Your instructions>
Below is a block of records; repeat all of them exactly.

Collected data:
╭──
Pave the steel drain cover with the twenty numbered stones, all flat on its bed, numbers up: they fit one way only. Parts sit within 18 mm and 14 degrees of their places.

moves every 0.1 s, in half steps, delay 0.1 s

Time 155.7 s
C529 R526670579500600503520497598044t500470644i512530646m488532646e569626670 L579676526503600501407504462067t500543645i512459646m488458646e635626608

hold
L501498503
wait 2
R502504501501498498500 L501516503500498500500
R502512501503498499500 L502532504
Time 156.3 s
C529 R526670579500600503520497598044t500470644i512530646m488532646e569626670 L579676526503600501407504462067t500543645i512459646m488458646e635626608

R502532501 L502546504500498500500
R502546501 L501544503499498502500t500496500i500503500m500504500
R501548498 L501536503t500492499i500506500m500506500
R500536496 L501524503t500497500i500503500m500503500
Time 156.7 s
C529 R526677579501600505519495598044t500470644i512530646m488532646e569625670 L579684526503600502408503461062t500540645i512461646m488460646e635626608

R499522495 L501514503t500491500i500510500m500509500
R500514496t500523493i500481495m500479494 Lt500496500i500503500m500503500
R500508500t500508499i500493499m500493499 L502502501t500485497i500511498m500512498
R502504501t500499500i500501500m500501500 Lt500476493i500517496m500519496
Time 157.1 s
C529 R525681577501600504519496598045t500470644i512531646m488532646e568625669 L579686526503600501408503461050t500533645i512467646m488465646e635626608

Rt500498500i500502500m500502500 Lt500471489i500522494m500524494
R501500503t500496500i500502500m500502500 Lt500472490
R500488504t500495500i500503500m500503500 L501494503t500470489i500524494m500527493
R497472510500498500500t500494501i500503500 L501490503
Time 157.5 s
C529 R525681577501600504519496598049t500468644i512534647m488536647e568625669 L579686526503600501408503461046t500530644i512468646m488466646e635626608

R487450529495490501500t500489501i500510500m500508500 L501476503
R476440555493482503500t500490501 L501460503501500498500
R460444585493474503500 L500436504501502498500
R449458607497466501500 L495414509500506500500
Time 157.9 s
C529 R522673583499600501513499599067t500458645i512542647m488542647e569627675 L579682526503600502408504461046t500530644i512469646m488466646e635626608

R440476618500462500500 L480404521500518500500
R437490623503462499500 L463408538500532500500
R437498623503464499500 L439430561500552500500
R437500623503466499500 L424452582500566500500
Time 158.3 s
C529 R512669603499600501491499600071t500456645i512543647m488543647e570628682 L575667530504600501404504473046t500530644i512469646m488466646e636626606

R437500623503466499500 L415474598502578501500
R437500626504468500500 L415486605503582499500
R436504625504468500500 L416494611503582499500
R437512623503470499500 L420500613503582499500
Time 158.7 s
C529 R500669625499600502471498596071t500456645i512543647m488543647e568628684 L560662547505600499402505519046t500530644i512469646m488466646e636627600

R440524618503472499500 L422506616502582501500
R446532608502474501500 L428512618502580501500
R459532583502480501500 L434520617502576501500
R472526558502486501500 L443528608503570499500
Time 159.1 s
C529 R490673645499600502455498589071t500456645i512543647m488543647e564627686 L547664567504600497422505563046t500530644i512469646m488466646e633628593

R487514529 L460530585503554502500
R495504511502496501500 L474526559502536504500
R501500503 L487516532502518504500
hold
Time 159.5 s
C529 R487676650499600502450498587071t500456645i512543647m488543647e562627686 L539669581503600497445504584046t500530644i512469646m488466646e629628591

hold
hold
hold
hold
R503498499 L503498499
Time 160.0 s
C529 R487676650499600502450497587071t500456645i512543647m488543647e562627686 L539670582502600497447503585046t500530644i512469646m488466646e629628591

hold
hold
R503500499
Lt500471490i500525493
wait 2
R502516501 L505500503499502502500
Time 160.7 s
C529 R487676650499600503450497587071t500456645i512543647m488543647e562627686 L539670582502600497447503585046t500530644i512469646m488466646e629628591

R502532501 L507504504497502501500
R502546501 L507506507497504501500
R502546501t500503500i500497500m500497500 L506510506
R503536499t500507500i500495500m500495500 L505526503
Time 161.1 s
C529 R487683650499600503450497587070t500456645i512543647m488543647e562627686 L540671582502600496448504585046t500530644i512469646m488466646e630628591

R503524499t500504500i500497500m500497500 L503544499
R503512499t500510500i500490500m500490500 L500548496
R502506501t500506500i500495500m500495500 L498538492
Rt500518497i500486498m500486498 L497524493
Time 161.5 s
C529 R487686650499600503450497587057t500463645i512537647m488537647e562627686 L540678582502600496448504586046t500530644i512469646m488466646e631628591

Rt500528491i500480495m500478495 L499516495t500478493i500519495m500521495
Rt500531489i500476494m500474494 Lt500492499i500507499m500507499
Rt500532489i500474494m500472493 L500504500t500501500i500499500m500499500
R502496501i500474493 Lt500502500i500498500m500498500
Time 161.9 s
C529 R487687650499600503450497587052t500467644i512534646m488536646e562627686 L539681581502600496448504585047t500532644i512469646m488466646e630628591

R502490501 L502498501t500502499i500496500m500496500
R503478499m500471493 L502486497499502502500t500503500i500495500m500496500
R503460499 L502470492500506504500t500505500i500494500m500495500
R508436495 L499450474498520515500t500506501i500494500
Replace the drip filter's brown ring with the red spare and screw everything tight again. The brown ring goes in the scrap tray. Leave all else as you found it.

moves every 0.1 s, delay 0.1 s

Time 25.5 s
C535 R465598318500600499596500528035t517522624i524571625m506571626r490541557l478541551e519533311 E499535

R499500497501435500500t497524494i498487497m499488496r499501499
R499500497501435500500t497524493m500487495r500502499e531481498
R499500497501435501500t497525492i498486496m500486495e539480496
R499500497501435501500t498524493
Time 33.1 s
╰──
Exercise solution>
Pave the steel drain cover with the twenty numbered stones, all flat on its bed, numbers up: they fit one way only. Parts sit within 18 mm and 14 degrees of their places.

moves every 0.1 s, in half steps, delay 0.1 s

Time 155.7 s
C529 R526670579500600503520497598044t500470644i512530646m488532646e569626670 L579676526503600501407504462067t500543645i512459646m488458646e635626608

hold
L501498503
wait 2
R502504501501498498500 L501516503500498500500
R502512501503498499500 L502532504
Time 156.3 s
C529 R526670579500600503520497598044t500470644i512530646m488532646e569626670 L579676526503600501407504462067t500543645i512459646m488458646e635626608

R502532501 L502546504500498500500
R502546501 L501544503499498502500t500496500i500503500m500504500
R501548498 L501536503t500492499i500506500m500506500
R500536496 L501524503t500497500i500503500m500503500
Time 156.7 s
C529 R526677579501600505519495598044t500470644i512530646m488532646e569625670 L579684526503600502408503461062t500540645i512461646m488460646e635626608

R499522495 L501514503t500491500i500510500m500509500
R500514496t500523493i500481495m500479494 Lt500496500i500503500m500503500
R500508500t500508499i500493499m500493499 L502502501t500485497i500511498m500512498
R502504501t500499500i500501500m500501500 Lt500476493i500517496m500519496
Time 157.1 s
C529 R525681577501600504519496598045t500470644i512531646m488532646e568625669 L579686526503600501408503461050t500533645i512467646m488465646e635626608

Rt500498500i500502500m500502500 Lt500471489i500522494m500524494
R501500503t500496500i500502500m500502500 Lt500472490
R500488504t500495500i500503500m500503500 L501494503t500470489i500524494m500527493
R497472510500498500500t500494501i500503500 L501490503
Time 157.5 s
C529 R525681577501600504519496598049t500468644i512534647m488536647e568625669 L579686526503600501408503461046t500530644i512468646m488466646e635626608

R487450529495490501500t500489501i500510500m500508500 L501476503
R476440555493482503500t500490501 L501460503501500498500
R460444585493474503500 L500436504501502498500
R449458607497466501500 L495414509500506500500
Time 157.9 s
C529 R522673583499600501513499599067t500458645i512542647m488542647e569627675 L579682526503600502408504461046t500530644i512469646m488466646e635626608

R440476618500462500500 L480404521500518500500
R437490623503462499500 L463408538500532500500
R437498623503464499500 L439430561500552500500
R437500623503466499500 L424452582500566500500
Time 158.3 s
C529 R512669603499600501491499600071t500456645i512543647m488543647e570628682 L575667530504600501404504473046t500530644i512469646m488466646e636626606

R437500623503466499500 L415474598502578501500
R437500626504468500500 L415486605503582499500
R436504625504468500500 L416494611503582499500
R437512623503470499500 L420500613503582499500
Time 158.7 s
C529 R500669625499600502471498596071t500456645i512543647m488543647e568628684 L560662547505600499402505519046t500530644i512469646m488466646e636627600

R440524618503472499500 L422506616502582501500
R446532608502474501500 L428512618502580501500
R459532583502480501500 L434520617502576501500
R472526558502486501500 L443528608503570499500
Time 159.1 s
C529 R490673645499600502455498589071t500456645i512543647m488543647e564627686 L547664567504600497422505563046t500530644i512469646m488466646e633628593

R487514529 L460530585503554502500
R495504511502496501500 L474526559502536504500
R501500503 L487516532502518504500
hold
Time 159.5 s
C529 R487676650499600502450498587071t500456645i512543647m488543647e562627686 L539669581503600497445504584046t500530644i512469646m488466646e629628591

hold
hold
hold
hold
R503498499 L503498499
Time 160.0 s
C529 R487676650499600502450497587071t500456645i512543647m488543647e562627686 L539670582502600497447503585046t500530644i512469646m488466646e629628591

hold
hold
R503500499
Lt500471490i500525493
wait 2
R502516501 L505500503499502502500
Time 160.7 s
C529 R487676650499600503450497587071t500456645i512543647m488543647e562627686 L539670582502600497447503585046t500530644i512469646m488466646e629628591

R502532501 L507504504497502501500
R502546501 L507506507497504501500
R502546501t500503500i500497500m500497500 L506510506
R503536499t500507500i500495500m500495500 L505526503
Time 161.1 s
C529 R487683650499600503450497587070t500456645i512543647m488543647e562627686 L540671582502600496448504585046t500530644i512469646m488466646e630628591

R503524499t500504500i500497500m500497500 L503544499
R503512499t500510500i500490500m500490500 L500548496
R502506501t500506500i500495500m500495500 L498538492
Rt500518497i500486498m500486498 L497524493
Time 161.5 s
C529 R487686650499600503450497587057t500463645i512537647m488537647e562627686 L540678582502600496448504586046t500530644i512469646m488466646e631628591

Rt500528491i500480495m500478495 L499516495t500478493i500519495m500521495
Rt500531489i500476494m500474494 Lt500492499i500507499m500507499
Rt500532489i500474494m500472493 L500504500t500501500i500499500m500499500
R502496501i500474493 Lt500502500i500498500m500498500
Time 161.9 s
C529 R487687650499600503450497587052t500467644i512534646m488536646e562627686 L539681581502600496448504585047t500532644i512469646m488466646e630628591

R502490501 L502498501t500502499i500496500m500496500
R503478499m500471493 L502486497499502502500t500503500i500495500m500496500
R503460499 L502470492500506504500t500505500i500494500m500495500
R508436495 L499450474498520515500t500506501i500494500
Replace the drip filter's brown ring with the red spare and screw everything tight again. The brown ring goes in the scrap tray. Leave all else as you found it.

moves every 0.1 s, delay 0.1 s

Time 25.5 s
C535 R465598318500600499596500528035t517522624i524571625m506571626r490541557l478541551e519533311 E499535

R499500497501435500500t497524494i498487497m499488496r499501499
R499500497501435500500t497524493m500487495r500502499e531481498
R499500497501435501500t497525492i498486496m500486495e539480496
R499500497501435501500t498524493
Time 33.1 s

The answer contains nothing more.